Timeliner
- First edition
- Author: Charles Eric Maine
- Language: English
- Genre: Science fiction
- Publisher: Hodder & Stoughton
- Publication date: 1955
- Publication place: United Kingdom
- Media type: Print (Hardcover)
- Pages: 192 pp

= Timeliner =

1955 novel by Charles Eric Maine

Timeliner is a 1955 science fiction novel by British writer Charles Eric Maine. It was first published in the UK by Hodder & Stoughton; a paperback version by Bantam Books appeared the following year.

The story was originally written as a radio play called The Einstein Highway and was broadcast on the Light Programme of the BBC on 21 February 1954.

==Synopsis==
Timeliner is a time travel story. A scientist working with "dimensional quadrature" is flung forward in time, to a period where his consciousness ousts that of another man. When that man dies, the protagonist leaps forward again, and so on.
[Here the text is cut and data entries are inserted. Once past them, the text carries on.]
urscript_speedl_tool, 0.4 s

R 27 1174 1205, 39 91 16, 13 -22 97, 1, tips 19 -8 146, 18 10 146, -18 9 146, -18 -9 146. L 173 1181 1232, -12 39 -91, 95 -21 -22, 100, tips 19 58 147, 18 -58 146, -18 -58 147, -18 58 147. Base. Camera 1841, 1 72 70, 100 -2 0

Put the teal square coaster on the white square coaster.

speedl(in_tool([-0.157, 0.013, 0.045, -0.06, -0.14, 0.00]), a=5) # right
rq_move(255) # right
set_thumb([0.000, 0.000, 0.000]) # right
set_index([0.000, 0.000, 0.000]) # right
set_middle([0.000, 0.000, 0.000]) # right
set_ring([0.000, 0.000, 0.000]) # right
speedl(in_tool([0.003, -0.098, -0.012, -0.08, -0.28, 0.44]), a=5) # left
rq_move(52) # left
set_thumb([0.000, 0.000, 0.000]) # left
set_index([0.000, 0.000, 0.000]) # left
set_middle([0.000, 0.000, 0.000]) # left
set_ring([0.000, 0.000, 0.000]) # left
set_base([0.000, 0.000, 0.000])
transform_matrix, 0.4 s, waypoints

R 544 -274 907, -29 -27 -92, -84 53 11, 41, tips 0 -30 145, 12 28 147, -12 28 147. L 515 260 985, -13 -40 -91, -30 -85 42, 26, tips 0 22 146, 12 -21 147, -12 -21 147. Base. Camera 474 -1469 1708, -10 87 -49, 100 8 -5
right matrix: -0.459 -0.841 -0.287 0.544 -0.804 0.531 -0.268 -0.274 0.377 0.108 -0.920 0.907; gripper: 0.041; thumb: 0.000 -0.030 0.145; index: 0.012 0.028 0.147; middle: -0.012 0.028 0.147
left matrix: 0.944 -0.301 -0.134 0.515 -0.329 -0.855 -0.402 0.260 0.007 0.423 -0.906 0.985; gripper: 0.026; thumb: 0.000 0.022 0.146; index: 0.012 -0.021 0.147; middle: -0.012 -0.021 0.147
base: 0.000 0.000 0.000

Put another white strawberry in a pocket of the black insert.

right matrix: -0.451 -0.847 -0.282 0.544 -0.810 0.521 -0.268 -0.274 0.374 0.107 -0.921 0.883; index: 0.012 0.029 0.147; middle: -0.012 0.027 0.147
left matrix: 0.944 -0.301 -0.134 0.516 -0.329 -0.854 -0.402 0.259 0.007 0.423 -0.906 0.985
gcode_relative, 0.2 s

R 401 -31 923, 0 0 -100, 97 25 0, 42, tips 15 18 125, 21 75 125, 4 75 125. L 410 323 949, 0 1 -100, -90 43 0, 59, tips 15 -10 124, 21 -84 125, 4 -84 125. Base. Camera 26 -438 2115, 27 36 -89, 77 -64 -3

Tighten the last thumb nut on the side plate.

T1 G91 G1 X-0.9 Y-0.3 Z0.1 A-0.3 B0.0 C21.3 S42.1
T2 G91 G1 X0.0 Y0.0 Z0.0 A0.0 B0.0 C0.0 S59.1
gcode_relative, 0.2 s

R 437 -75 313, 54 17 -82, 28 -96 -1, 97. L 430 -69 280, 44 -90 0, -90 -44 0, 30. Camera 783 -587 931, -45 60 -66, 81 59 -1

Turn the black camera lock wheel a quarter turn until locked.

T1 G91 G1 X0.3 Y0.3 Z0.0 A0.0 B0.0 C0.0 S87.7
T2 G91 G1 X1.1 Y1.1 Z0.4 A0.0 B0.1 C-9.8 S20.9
In each case, the personality he replaces belongs to a person who is close to a woman who resembles his wife.

==Critical reception==
Damon Knight wrote of the novel:

Timeliner, by Charles Eric Maine, is that sort of amateur flight of fancy that takes leave of its premises, and its senses, in the second chapter. Almost anything can then happen except the unexpected.

Groff Conklin, reviewing the novel in Galaxy, dismissed it as "without doubt one of the most inconsequential science fiction novels ever written." Anthony Boucher dismissed Timeliner as an example of "mere cliche-museums". P. Schuyler Miller more charitably noted that the novel "doesn't quite meet current standards."